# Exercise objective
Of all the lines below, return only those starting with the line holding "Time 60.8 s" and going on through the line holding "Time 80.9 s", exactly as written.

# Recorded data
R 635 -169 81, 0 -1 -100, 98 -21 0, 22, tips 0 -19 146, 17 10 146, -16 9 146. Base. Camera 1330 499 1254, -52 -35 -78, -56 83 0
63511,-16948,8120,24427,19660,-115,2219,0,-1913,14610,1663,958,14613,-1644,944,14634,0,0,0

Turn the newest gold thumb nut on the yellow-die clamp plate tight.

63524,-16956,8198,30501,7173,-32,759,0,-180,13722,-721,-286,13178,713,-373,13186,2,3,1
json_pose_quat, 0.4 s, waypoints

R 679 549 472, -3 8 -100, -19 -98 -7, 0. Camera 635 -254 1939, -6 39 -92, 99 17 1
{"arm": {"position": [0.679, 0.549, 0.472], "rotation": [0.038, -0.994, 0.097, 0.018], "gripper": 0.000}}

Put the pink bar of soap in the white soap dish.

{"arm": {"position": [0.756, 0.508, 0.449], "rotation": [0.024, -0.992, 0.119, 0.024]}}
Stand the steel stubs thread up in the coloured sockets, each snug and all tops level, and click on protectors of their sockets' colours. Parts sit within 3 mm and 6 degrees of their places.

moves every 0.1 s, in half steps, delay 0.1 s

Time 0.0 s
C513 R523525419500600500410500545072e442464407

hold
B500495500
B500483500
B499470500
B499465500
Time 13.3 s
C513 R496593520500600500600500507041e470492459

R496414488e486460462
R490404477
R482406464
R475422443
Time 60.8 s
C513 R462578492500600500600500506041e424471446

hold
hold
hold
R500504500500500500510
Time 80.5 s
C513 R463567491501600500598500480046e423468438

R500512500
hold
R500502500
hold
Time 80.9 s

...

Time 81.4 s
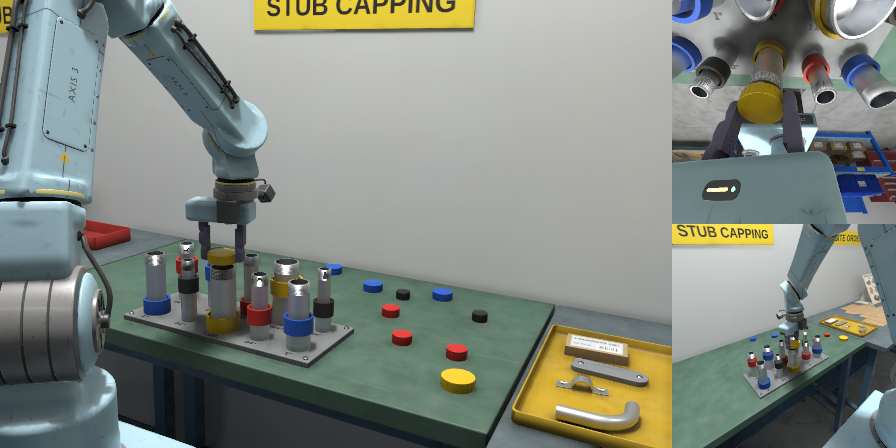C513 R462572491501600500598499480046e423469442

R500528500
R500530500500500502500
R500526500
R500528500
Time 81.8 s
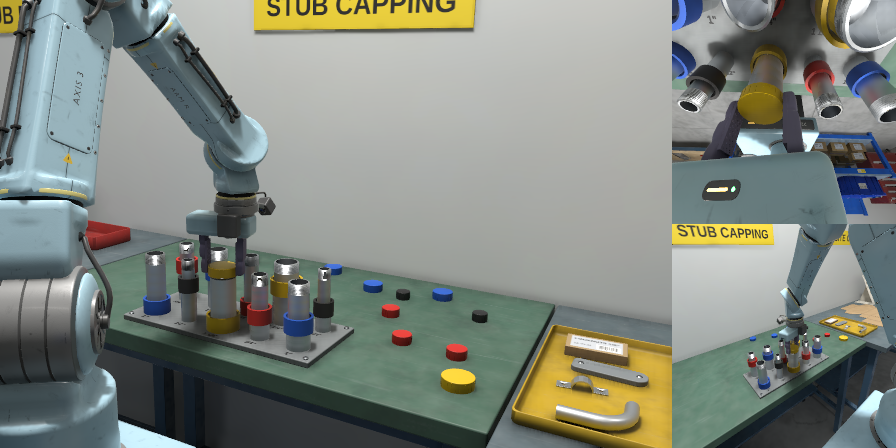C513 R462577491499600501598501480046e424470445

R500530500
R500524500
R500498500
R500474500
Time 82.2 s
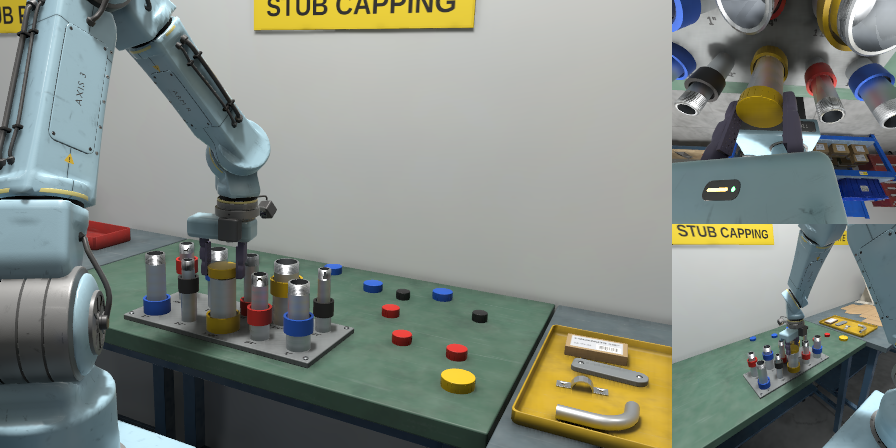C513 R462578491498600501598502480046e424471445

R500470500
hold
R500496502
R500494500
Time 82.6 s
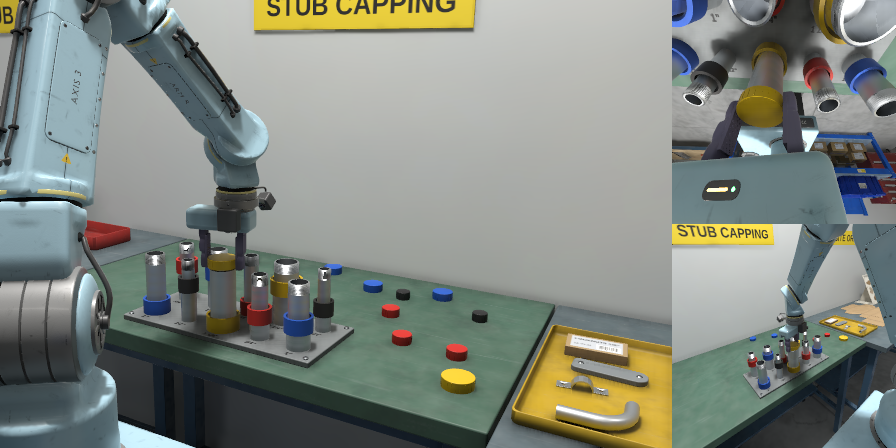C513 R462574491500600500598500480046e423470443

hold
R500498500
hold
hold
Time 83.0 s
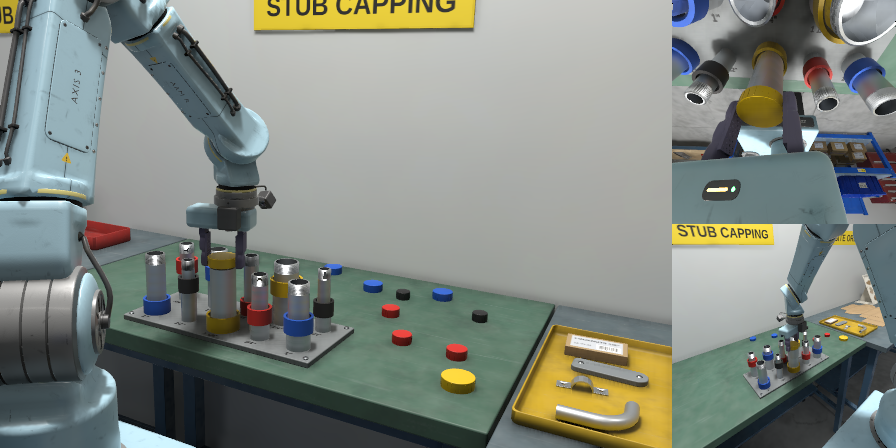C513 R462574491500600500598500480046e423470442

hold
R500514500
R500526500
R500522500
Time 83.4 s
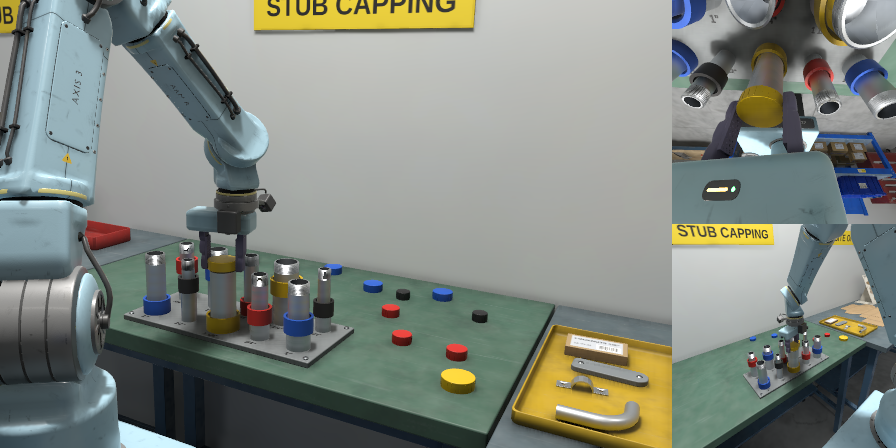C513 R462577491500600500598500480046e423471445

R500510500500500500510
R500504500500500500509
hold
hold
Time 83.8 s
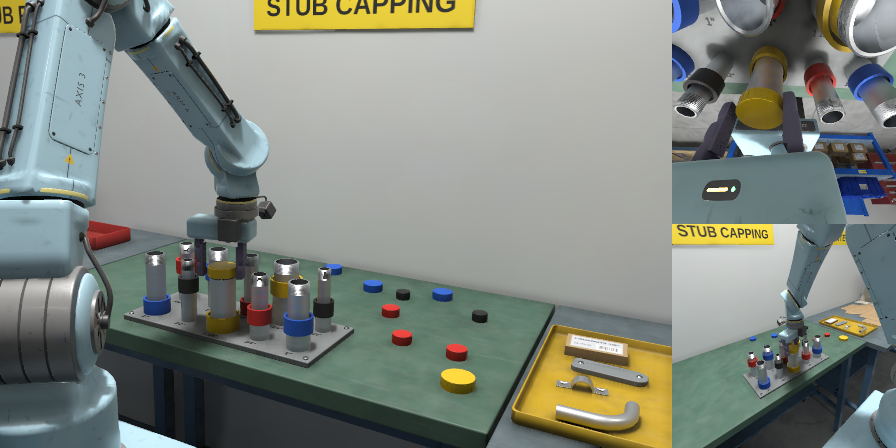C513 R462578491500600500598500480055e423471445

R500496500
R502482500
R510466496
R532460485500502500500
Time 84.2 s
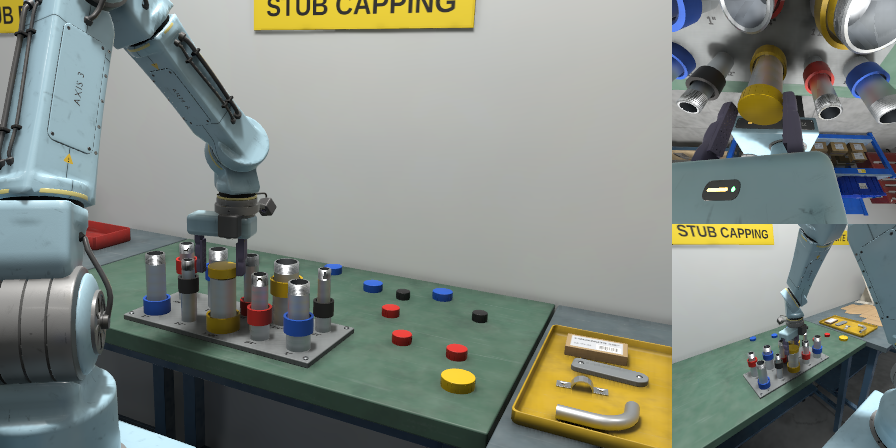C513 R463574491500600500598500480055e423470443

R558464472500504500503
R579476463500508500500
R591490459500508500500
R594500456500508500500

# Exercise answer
Time 60.8 s
C513 R462578492500600500600500506041e424471446

hold
hold
hold
R500504500500500500510
Time 80.5 s
C513 R463567491501600500598500480046e423468438

R500512500
hold
R500502500
hold
Time 80.9 s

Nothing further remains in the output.